Also published this month was theoretical proof showing that for the same KV Cache overhead, MLA consistently offers greater expressive power than GQA. Furthermore, widely used GQA-based pre-trained models (e.g. LLaMA, Qwen, Mixtral) can be converted into MLA-based models.
It's great to see vLLM getting faster/better for DeepSeek. I tested vLLM vs SGLang a couple weeks ago and SGLang's DeepSeek support was much better/faster (on 2 x p5 H100 nodes). It's great that no one's standing still, I saw this recent AMD article that reported SGLang perf on MI300X has increased by 4X over the past couple weeks: https://rocm.blogs.amd.com/artificial-intelligence/DeepSeekR...
(w/ the extra memory V3/R1 fits on a single MI300X or H200 node)
It'll be interesting to see if either project can take advantage/get any benefits from this FlashMLA implementation.
Pretty significant improvements. However, my back on the napkin math suggests that MLA, FlashAttention and similar optimizations will provide the benefits only when memory access time dominates the compute in attention implementation? Those would be the prefill-phase (or TTFT) and training (when batch_size >> 1) but not the decode phase (inference)?
Training and prefill are compute bound. Decode is memory bound. FlashAttention massively increases the arithmetic intensity of naive MHA, such that you can remain compute bound at lower batch sizes during decode.
You've got it backwards. After FlashAttention, it's the decoding part being bound mainly by memory access. With FA as long as you have enough batch size you can push training/prefill to be compute-bound.
I also just read that paper. But I wonder, even though MLA is strictly more powerful, do you really gain by that in experiments? This paper doesn't really do too much experimental comparisons. GQA on the other side should still be faster (no need to an extra linear transformation).
It seems to me that MLA will become the standard from here on out.
If Deepseek R1 had used standard MHA, they would need 1749KB per token for KV cache storage. This means that once the conversation reaches ~46,000 tokens, the KV cache will have exceeded the entire storage capacity of a single H100.
Using MLA, each token now consumes 125KB. This means you can hit ~640,000 tokens (2x Ulysses) before overflowing.
I'm confused. Wasn't there sanctions against Chinese companies about Hopper GPUs? Are they just admitting that they had access to H100 against the US sanctions?!

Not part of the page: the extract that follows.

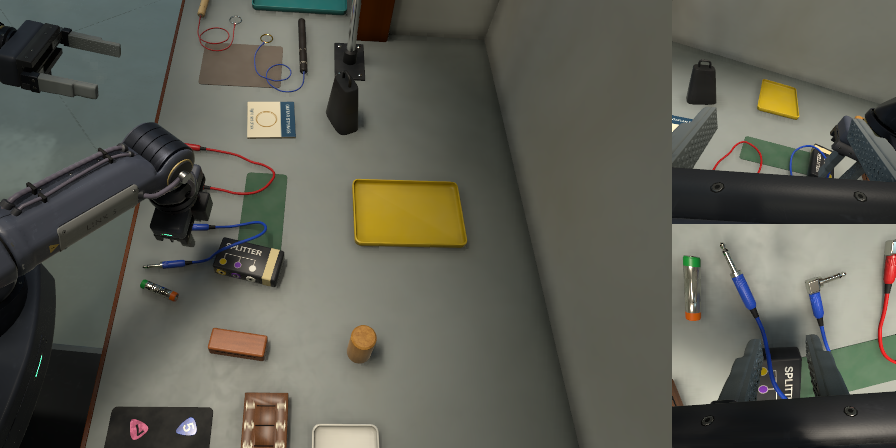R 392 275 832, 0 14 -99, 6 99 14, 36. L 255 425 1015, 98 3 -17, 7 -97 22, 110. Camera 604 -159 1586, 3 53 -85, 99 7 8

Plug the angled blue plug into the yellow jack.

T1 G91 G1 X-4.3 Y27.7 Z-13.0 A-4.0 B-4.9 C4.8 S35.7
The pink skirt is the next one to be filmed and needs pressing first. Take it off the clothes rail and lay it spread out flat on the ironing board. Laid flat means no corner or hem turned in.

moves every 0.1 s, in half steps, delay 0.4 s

Just the H100, the H800 is a region-specific version of the card for china with shitty nvlink bandwidth which makes it rougher for making big clusters, but deepseek was able to mitigate the impact of that by being clever (rumored to have made significant use of PTX assembly instead of just using CUDA, we'll probably find out in the releases this week)
It isn't illegal for chinese companies to buy H100 cards. It is illegal for USA companies to sell them to China. So the "admit" part wouldn't be on Chinas side.
I'd be very careful when using that word in this situation. If China wants X, and another country has X, who are you to say they shouldn't trade with each other?
https://github.com/vllm-project/vllm/releases/tag/v0.7.1
MHA is still faster in low QPS regime apparently.
https://neuralmagic.com/blog/enhancing-deepseek-models-with-...
Also published this month was theoretical proof showing that for the same KV Cache overhead, MLA consistently offers greater expressive power than GQA. Furthermore, widely used GQA-based pre-trained models (e.g. LLaMA, Qwen, Mixtral) can be converted into MLA-based models.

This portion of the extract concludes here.